In this tutorial, we'll show you how to create "Did you mean" functionality fast and easy. Data we'll use will be a large city database consisting of more than 3 million cities. The idea is to show the correct city name in case your users misspell them. The list of cities comes from MaxMind, Inc and you can find the list here. To understand what we are building take a look at the demo page. Setting up Laravel isn't covered, but you can find plenty of tutorials on how to do this. Our project will depend on Laravel Scout and TNTSearch so lets install those dependencies:
composer require teamtnt/laravel-scout-tntsearch-driver
Add this to your providers array in config\app.php
'providers' => [
/*
* Package Service Providers...
*/
Laravel\Scout\ScoutServiceProvider::class,
TeamTNT\Scout\TNTSearchScoutServiceProvider::class,
]
After that publish the Scout config file like:
php artisan vendor:publish --provider="Laravel\Scout\ScoutServiceProvider"
And in your `.env, set TNTSearch as the default driver:
SCOUT_DRIVER=tntsearch
In config/scout.php
set the storage_path
'tntsearch' => [
'storage' => storage_path(),
],
Make sure this directory is writable. Lets start with a basic command that will download and import the list of cities to our database. The database migration and the model look as follows:
php artisan make:model City --migration
<?php
use Illuminate\Support\Facades\Schema;
use Illuminate\Database\Schema\Blueprint;
use Illuminate\Database\Migrations\Migration;
class CreateCitiesTable extends Migration
{
/**
* Run the migrations.
*
* @return void
*/
public function up()
{
Schema::create('cities', function (Blueprint $table) {
$table->increments('id');
$table->string('country');
$table->string('city');
$table->string('region');
$table->float('population');
$table->double('latitude', 15, 8);
$table->double('longitude', 15, 8);
$table->text('n_grams');
});
}
/**
* Reverse the migrations.
*
* @return void
*/
public function down()
{
Schema::dropIfExists('cities');
}
}
Add public $timestamps = false;
to your City
model since we don't need timestamps.
Notice the column n_grams
, this will help us later to achieve the did you mean functionality.

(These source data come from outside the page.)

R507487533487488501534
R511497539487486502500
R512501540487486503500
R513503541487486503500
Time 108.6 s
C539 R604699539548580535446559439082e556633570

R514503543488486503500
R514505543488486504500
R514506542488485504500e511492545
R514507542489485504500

Now, lets populate the table. Our dataset is a regular file where each line represents a city.
A simple command will do the job:
php artisan make:command ImportCities
<?php
namespace App\Console\Commands;
use App\City;
use Illuminate\Console\Command;
use TeamTNT\TNTSearch\Indexer\TNTIndexer;
class ImportCities extends Command
{
/**
* The name and signature of the console command.
*
* @var string
*/
protected $signature = 'import:cities';
/**
* The console command description.
*
* @var string
*/
protected $description = 'Imports cities from MaxMind';
/**
* Create a new command instance.
*
* @return void
*/
public function __construct()
{
$this->tnt = new TNTIndexer;
parent::__construct();
}
/**
* Execute the console command.
*
* @return mixed
*/
public function handle()
{
$this->info("Downloading worldcitiespop.txt.gz from MaxMind");
$gzipedFile = storage_path().'/worldcitiespop.txt.gz';
$unZipedFile = storage_path().'/worldcitiespop.txt';
if (!file_exists($gzipedFile)) {
file_put_contents($gzipedFile, fopen("http://download.maxmind.com/download/worldcities/worldcitiespop.txt.gz", 'r'));
}
$this->info("Unziping worldcitiespop.txt.gz to worldcitiespop.txt");
$this->line("\n\nInserting cities to database");
if (!file_exists($unZipedFile)) {
$this->unzipFile($gzipedFile);
}
$cities = fopen(storage_path().'/worldcitiespop.txt', "r");
$lineNumber = 0;
$bar = $this->output->createProgressBar(3173959);
if ($cities) {
while (!feof($cities)) {
$line = fgets($cities, 4096);
if ($lineNumber == 0) {
$lineNumber++;
continue;
}
//we skip the first line since it's the header
$line = explode(',', $line);
$this->insertCity($line);
$lineNumber++;
$bar->advance();
}
fclose($cities);
}
$bar->finish();
}
public function insertCity($cityArray)
{
//we enter only cities wich have a population set
if ($cityArray[4] < 1) {
return;
}
$city = new City;
$city->country = $cityArray[0];
$city->city = utf8_encode($cityArray[2]);
$city->region = $cityArray[3];
$city->population = $cityArray[4];
$city->latitude = trim($cityArray[5]);
$city->longitude = trim($cityArray[6]);
$city->n_grams = $this->createNGrams($city->city);
$city->save();
}
public function unzipFile($from)
{
// Raising this value may increase performance
$buffer_size = 4096; // read 4kb at a time
$out_file_name = str_replace('.gz', '', $from);
// Open our files (in binary mode)
$file = gzopen($from, 'rb');
$out_file = fopen($out_file_name, 'wb');
// Keep repeating until the end of the input file
while (!gzeof($file)) {
// Read buffer-size bytes
// Both fwrite and gzread and binary-safe
fwrite($out_file, gzread($file, $buffer_size));
}
// Files are done, close files
fclose($out_file);
gzclose($file);
}
public function createNGrams($word)
{
return utf8_encode($this->tnt->buildTrigrams($word));
}
}
Don't forget to register the command in app\Console\Kernel.php
<?php
protected $commands = [
\App\Console\Commands\ImportCities::class
];
The command will automatically download the file from Maxmind, unzip it and import the cities to our database. We'll only import cities that have a population greater than 0. Once we have the cities in our database, let's create the inverted index that scout will consume.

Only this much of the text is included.